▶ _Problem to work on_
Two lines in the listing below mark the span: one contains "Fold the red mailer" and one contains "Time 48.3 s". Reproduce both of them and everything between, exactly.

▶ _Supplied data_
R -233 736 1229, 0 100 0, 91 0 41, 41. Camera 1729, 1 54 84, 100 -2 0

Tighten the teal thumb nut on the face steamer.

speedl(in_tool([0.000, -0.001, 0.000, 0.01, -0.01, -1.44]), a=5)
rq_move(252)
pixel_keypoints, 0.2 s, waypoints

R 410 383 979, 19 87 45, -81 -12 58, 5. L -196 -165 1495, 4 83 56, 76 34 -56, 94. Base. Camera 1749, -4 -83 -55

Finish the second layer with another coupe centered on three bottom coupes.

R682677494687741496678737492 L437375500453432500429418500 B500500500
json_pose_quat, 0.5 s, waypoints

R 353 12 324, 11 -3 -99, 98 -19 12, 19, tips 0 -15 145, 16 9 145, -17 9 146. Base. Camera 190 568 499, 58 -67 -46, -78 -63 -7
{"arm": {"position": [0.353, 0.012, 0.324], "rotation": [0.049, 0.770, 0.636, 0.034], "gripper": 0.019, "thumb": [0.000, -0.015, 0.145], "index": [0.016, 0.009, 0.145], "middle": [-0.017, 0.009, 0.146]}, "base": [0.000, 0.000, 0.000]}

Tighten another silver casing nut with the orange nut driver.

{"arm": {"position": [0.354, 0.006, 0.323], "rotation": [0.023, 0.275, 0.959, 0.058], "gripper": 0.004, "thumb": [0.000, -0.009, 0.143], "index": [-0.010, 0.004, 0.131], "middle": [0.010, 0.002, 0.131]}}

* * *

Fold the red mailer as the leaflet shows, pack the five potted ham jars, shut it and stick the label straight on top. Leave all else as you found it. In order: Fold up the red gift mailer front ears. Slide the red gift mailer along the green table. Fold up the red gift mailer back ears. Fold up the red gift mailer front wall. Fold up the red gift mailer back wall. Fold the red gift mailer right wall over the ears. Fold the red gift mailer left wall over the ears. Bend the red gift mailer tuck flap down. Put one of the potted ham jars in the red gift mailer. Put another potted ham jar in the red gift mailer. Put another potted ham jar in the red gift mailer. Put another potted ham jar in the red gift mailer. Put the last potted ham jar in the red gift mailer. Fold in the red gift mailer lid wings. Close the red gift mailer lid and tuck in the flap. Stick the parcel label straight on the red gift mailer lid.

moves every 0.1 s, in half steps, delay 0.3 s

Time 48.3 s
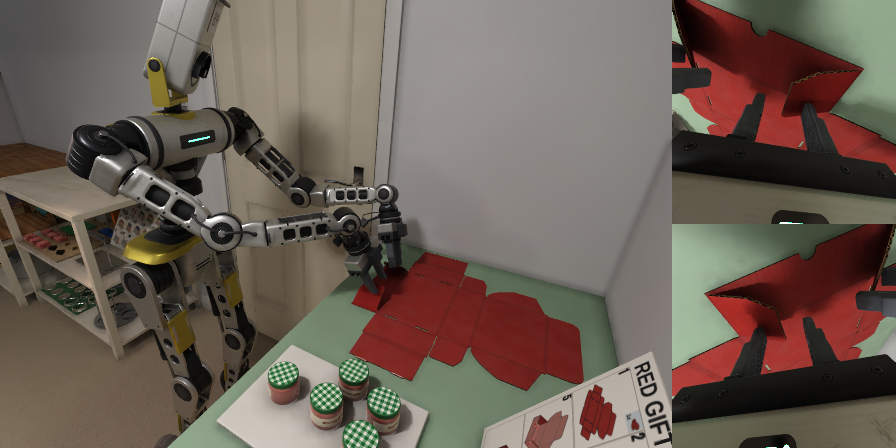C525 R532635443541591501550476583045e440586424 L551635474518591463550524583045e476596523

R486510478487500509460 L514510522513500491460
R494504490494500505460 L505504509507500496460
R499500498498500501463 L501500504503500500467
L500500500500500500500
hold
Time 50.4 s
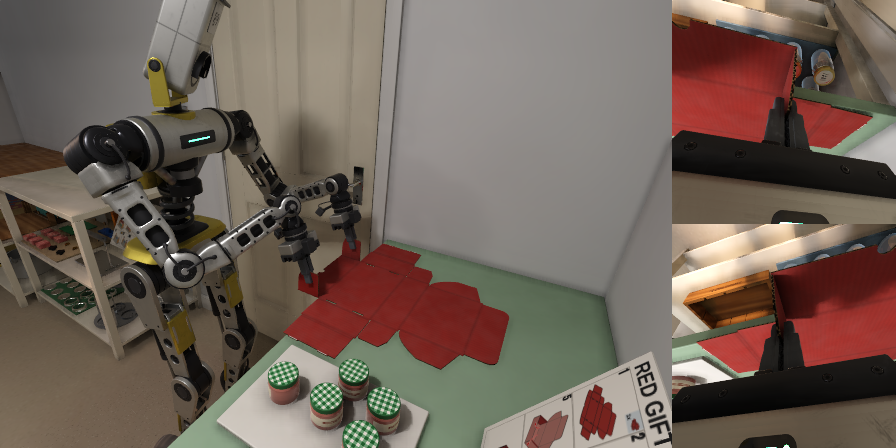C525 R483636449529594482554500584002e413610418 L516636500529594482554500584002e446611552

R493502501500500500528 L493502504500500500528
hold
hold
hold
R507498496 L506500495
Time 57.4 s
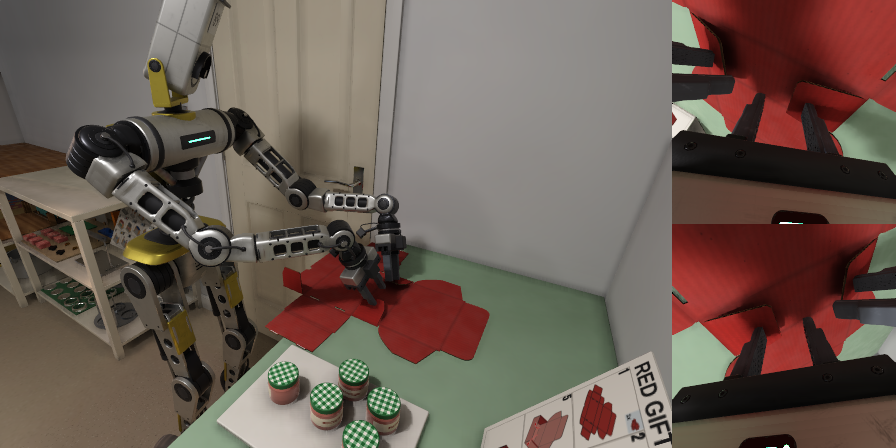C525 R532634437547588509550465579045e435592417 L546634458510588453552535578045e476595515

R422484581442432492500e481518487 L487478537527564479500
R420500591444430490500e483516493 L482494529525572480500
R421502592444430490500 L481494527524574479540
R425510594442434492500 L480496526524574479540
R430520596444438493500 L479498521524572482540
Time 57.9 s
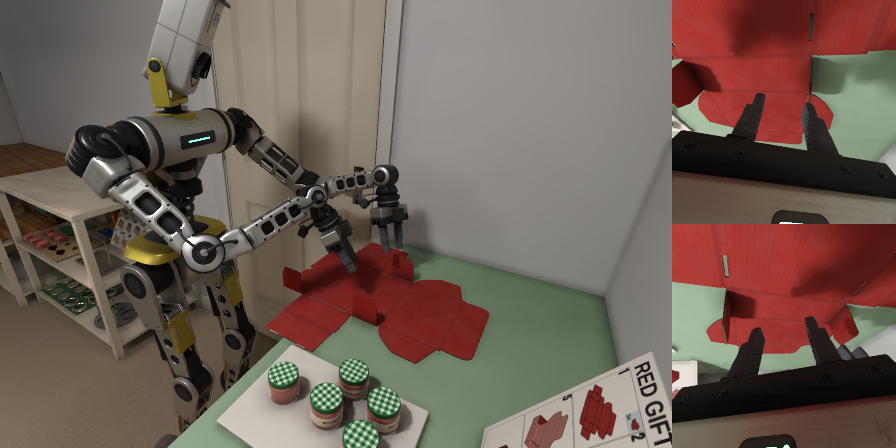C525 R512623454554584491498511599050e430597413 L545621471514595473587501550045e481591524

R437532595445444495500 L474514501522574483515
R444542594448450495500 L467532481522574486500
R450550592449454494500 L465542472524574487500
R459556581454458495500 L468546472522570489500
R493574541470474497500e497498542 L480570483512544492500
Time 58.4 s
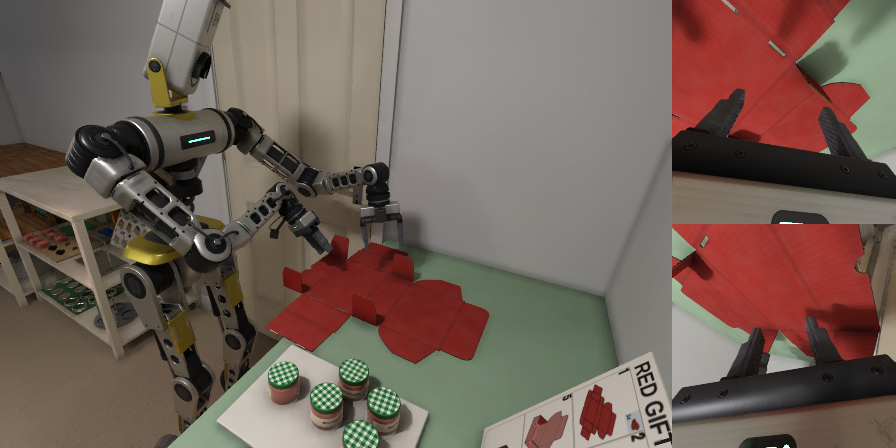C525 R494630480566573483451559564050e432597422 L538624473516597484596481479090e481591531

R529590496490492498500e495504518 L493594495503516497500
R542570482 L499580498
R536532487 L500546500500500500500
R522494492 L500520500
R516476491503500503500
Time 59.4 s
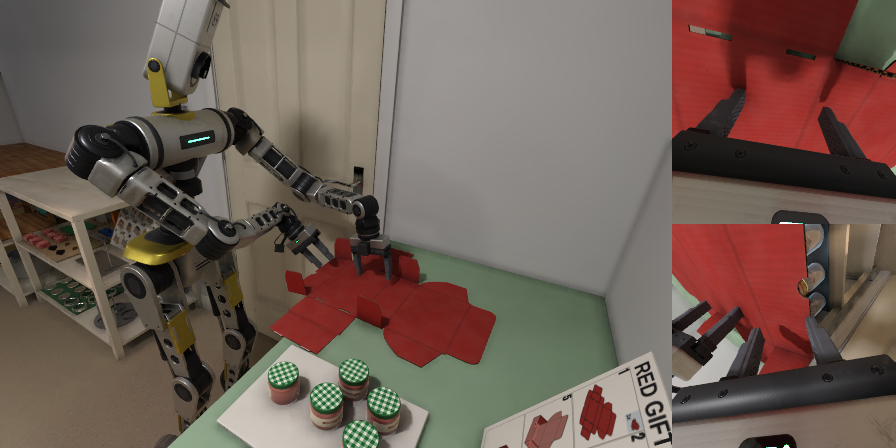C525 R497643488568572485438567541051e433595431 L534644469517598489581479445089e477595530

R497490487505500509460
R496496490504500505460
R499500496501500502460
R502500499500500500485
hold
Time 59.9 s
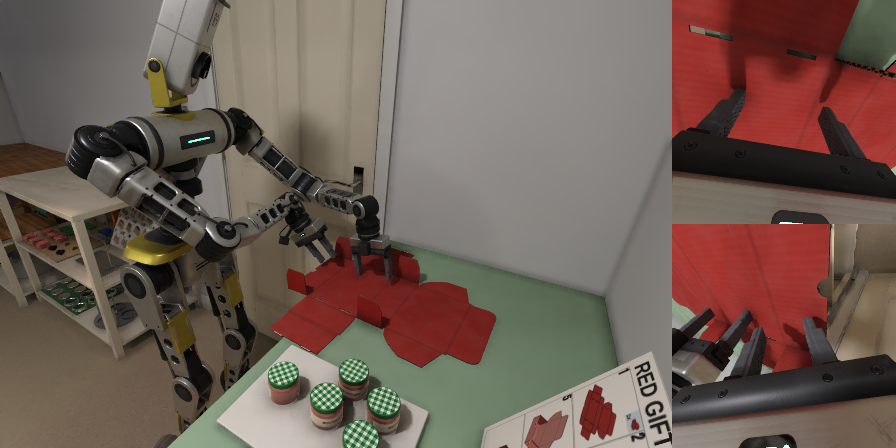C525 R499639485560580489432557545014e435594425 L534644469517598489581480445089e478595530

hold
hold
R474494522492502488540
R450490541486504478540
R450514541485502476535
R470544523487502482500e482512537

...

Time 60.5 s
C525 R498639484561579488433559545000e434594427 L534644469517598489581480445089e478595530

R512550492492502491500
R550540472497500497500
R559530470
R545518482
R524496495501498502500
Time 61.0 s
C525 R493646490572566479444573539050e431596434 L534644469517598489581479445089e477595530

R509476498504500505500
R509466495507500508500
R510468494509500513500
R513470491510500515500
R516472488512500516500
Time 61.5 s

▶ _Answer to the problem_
Fold the red mailer as the leaflet shows, pack the five potted ham jars, shut it and stick the label straight on top. Leave all else as you found it. In order: Fold up the red gift mailer front ears. Slide the red gift mailer along the green table. Fold up the red gift mailer back ears. Fold up the red gift mailer front wall. Fold up the red gift mailer back wall. Fold the red gift mailer right wall over the ears. Fold the red gift mailer left wall over the ears. Bend the red gift mailer tuck flap down. Put one of the potted ham jars in the red gift mailer. Put another potted ham jar in the red gift mailer. Put another potted ham jar in the red gift mailer. Put another potted ham jar in the red gift mailer. Put the last potted ham jar in the red gift mailer. Fold in the red gift mailer lid wings. Close the red gift mailer lid and tuck in the flap. Stick the parcel label straight on the red gift mailer lid.

moves every 0.1 s, in half steps, delay 0.3 s

Time 48.3 s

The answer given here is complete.